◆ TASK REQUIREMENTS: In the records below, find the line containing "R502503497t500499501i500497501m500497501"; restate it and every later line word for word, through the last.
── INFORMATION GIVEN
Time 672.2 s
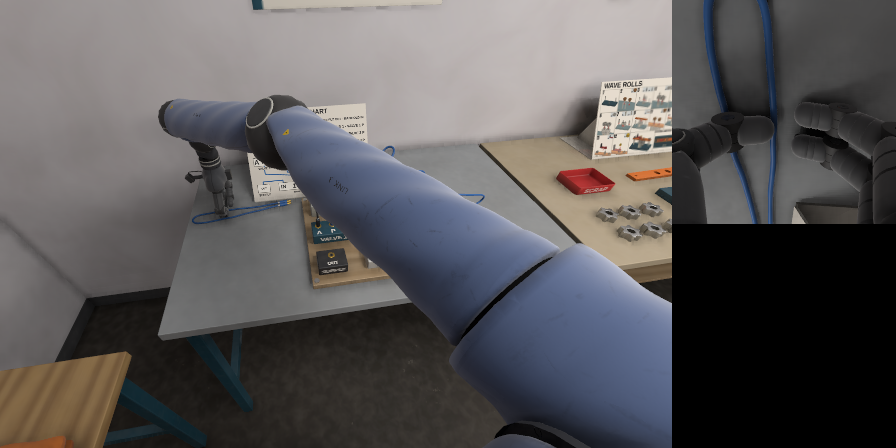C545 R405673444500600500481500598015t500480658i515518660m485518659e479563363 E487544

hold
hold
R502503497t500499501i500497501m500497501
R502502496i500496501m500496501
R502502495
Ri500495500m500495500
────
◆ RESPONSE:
R502503497t500499501i500497501m500497501
R502502496i500496501m500496501
R502502495
Ri500495500m500495500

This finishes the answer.